Dalam pengelolaan wilayah pesisir, pemerintah dapat memanfaatkan kearifan-kearifan lokal yang ada di masyarakat. Di beberapa desa di Kecamatan Batang, Kandeman, Tulis dan Gringsing telah terbentuk kelompok-kelompok masyarakat pengawas sumberdaya perikanan dan kelautan. Pemerintah dapat bekerjasama dan melibatkan kelompok-kelompok masyarakat ini dalam kegiatan pengawasan terhadap pemanfaatan sumberdaya di wilayah pesisir. Keberadaan sistem pengawasan yang efektif merupakan syarat utama keberhasilan pengembangan masyarakat sebagai bagian dari pengelolaan wilayah pesisir dan laut.

c. Ketersediaan dan kemudahan mengakses informasi bagi masyarakat

Informasi merupakan salah satu aspek penting dalam pengembangan masyarakat pesisir sebagai bagian dari pengelolaan wilayah pesisir dan laut. Ketersediaan informasi mengenai potensi dan perkembangan kondisi wilayah dan sumber daya alamnya sangat berharga untuk penyusunan kebijakan, program dan kegiatan di wilayah tersebut. Hasil analisis pemahaman masyarakat menunjukkan bahwa sebagian besar masyarakat tidak mengetahui kebijakan yang telah ditetapkan oleh pemerintah.
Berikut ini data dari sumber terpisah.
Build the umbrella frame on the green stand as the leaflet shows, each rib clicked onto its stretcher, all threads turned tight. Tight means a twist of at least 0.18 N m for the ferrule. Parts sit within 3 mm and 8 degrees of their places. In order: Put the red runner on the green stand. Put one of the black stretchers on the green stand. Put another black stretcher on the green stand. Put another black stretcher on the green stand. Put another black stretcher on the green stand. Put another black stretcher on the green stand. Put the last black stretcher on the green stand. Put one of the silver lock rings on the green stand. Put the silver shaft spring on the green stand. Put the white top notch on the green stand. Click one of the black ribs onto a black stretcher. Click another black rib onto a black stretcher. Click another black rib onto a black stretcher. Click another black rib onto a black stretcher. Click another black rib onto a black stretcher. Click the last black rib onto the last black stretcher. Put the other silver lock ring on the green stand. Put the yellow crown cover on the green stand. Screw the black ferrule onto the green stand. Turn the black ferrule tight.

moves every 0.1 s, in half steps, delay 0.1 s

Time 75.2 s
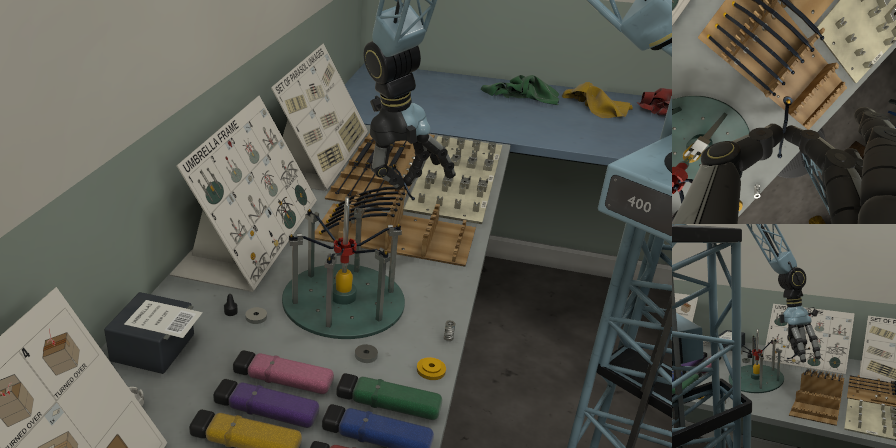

Agar pengelolaan wilayah pesisir dapat berjalan optimal, maka pemerintah harus lebih terbuka dan memberikan kemudahan untuk mengakses informasi bagi masyarakat. Pemerintah juga harus lebih mensosialisasikan kebijakan yang sudah dibuat kepada masyarakat. Ketersediaan informasi pada masyarakat umum dan kejelasan mengenai berbagai kebijakan/peraturan merupakan salah satu indikator pelaksanaan kegiatan pengelolaan sudah sesuai dengan prinsip-prinsip tata kelola yang baik.